It seems another world away now but my first job in journalism was on a small weekly newspaper in the West Country. Golden weddings, flower shows, parish councils, you name it, the news team had to turn the minutiae of country life into scintillating copy. Well, do our best, anyway.
After two years I escaped to London and became a feature writer on a women’s magazine. Friends assumed this would involve writing cosy stories about shopping, cooking and babies, but they couldn’t have been more wrong. The magazine was keen to attract a younger and hipper audience and I was told to interview as many up-and-coming rock stars as I could. While the other writers rushed round the world meeting the likes of Mel Gibson and Tom Cruise, I set off in pursuit – metaphorically speaking – of people like George Michael, Paul Weller and Morrissey.
Morrissey hit the headlines recently when an academic declared that he is a poet to rival Philip Larkin. I’m not sure about that but he’s got a wonderful turn of phrase. I once interviewed him over lunch at J Sheekey in Covent Garden and despite his dour, tricky image, he was charm itself. He told me how his mum always believed in him (even when he decided he wasn’t cut out for work) and that as a child growing up on a Manchester council estate he far preferred staying in listening to Billy Fury records than going out to play with the other kids. But what really stuck in my mind was his point-blank refusal to settle for mediocrity.

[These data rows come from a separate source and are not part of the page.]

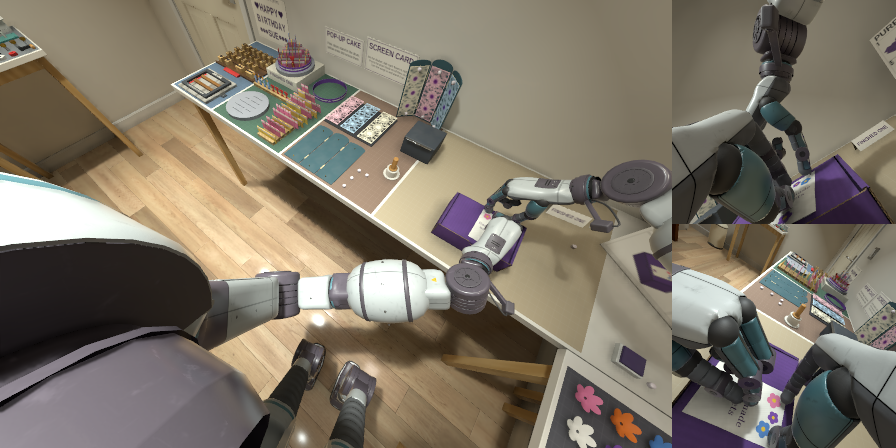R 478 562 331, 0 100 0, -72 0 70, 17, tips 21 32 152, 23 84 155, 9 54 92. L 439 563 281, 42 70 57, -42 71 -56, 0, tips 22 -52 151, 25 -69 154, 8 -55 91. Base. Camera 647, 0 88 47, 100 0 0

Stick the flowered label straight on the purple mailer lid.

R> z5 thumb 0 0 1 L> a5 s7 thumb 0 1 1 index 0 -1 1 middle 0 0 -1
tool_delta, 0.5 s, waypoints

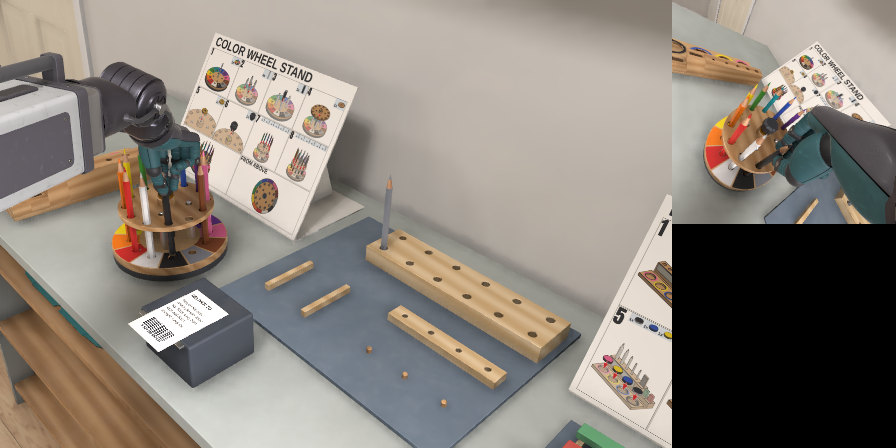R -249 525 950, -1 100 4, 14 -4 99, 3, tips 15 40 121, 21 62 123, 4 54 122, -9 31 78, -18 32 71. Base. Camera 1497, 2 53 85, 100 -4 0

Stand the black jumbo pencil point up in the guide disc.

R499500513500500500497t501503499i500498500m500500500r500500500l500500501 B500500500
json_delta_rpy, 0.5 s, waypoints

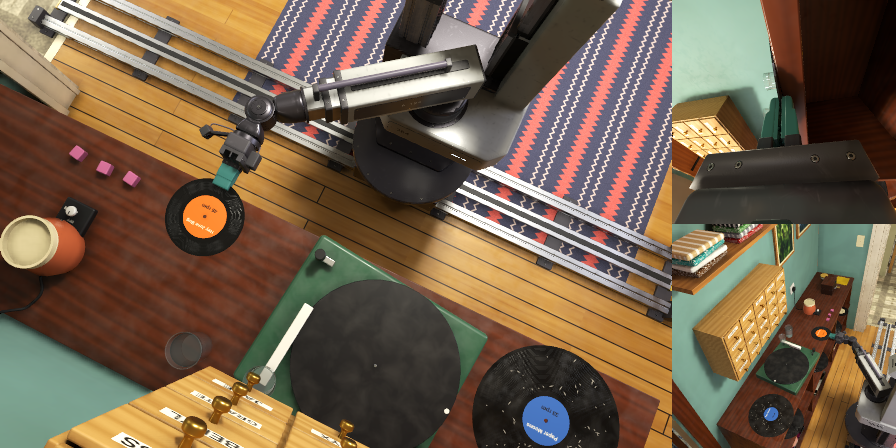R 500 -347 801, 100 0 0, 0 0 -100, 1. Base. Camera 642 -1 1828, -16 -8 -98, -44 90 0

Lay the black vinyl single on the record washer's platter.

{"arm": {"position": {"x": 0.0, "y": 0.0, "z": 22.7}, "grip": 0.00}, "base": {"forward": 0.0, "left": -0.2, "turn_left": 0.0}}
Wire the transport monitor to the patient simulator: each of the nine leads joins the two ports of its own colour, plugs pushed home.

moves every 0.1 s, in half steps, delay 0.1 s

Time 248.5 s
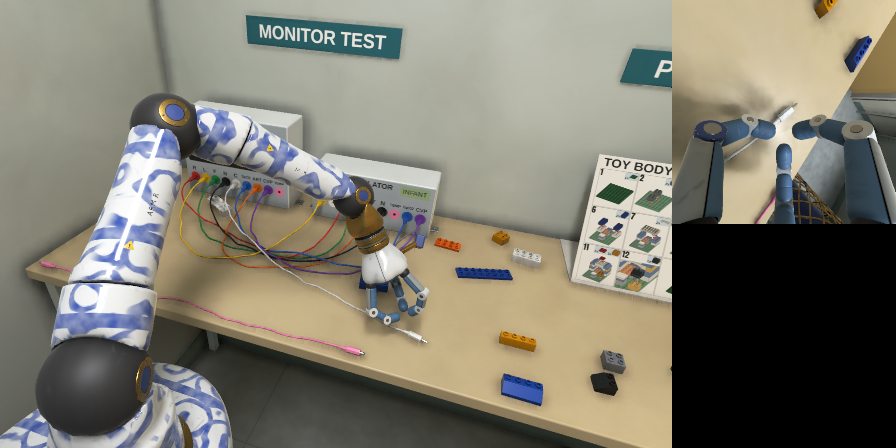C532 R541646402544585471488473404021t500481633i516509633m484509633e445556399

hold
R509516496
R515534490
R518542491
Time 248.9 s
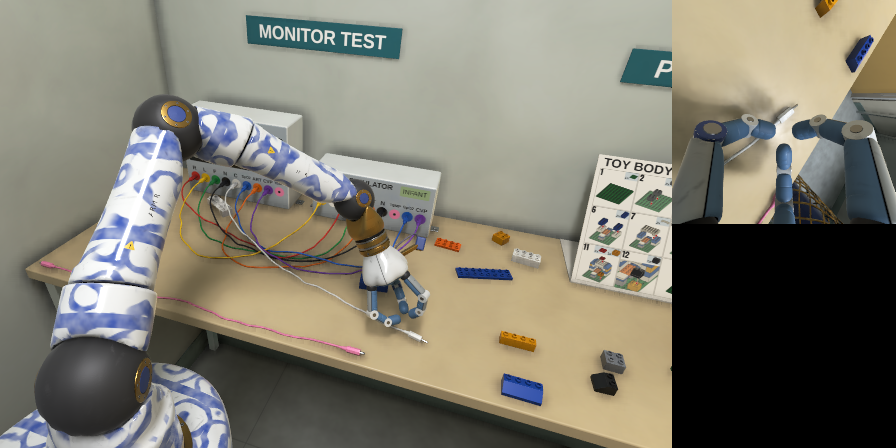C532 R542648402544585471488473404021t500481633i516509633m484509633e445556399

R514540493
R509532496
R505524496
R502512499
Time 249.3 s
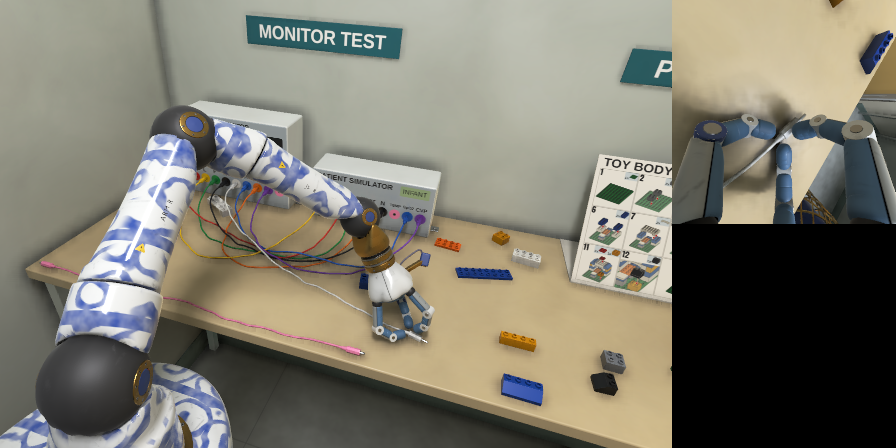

“It sounds quite dramatic but I would never be content to straggle midstream,” he told me. “I always felt that if I couldn’t have what I wanted, I would rather have absolutely nothing at all. Perhaps that’s why I always thought that I would be impossibly successful or incredibly inconsequential.”
Luckily for Morrissey he’s ended up impossibly successful. As for the rest of us, it’s been straggling midstream all the way.







Dave
2 years, 10 months ago
After my first exams at university, I found that I was in the midstream. A great place to be. No point in working any harder as I was never going to make it onto the Dean’s list nor was I very likely to be chucked out.